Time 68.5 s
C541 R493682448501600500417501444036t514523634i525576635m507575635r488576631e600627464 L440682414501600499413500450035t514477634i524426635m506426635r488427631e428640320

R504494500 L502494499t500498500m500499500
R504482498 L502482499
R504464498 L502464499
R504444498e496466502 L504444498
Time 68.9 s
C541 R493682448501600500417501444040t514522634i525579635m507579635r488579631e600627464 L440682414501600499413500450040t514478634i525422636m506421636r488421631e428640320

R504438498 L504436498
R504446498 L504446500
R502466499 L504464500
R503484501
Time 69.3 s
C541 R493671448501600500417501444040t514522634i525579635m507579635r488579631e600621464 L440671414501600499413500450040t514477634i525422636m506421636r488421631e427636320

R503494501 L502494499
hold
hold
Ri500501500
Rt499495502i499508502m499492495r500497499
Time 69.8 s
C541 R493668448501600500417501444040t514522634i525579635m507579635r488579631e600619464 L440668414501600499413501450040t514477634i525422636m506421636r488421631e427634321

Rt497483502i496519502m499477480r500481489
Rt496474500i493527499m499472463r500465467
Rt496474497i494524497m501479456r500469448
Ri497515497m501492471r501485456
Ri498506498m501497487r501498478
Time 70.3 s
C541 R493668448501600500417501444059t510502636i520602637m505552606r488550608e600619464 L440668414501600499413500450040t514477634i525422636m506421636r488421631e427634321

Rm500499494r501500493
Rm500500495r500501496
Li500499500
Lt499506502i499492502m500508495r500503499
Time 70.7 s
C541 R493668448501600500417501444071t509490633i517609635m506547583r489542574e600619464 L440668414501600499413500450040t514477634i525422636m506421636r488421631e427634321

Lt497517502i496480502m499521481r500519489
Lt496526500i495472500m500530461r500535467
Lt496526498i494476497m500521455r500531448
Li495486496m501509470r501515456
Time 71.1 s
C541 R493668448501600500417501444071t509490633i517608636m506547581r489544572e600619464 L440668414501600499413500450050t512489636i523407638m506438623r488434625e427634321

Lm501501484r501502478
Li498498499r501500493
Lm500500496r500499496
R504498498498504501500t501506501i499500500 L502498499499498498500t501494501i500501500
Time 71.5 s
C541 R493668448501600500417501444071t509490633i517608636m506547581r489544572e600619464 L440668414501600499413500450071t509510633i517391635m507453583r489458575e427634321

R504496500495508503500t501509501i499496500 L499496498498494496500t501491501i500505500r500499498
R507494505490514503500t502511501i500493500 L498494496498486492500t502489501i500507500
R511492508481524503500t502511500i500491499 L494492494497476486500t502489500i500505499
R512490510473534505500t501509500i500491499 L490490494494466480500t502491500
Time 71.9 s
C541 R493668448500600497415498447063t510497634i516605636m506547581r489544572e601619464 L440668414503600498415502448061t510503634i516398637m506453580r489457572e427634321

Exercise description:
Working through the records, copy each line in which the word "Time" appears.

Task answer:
Time 68.5 s
Time 68.9 s
Time 69.3 s
Time 69.8 s
Time 70.3 s
Time 70.7 s
Time 71.1 s
Time 71.5 s
Time 71.9 s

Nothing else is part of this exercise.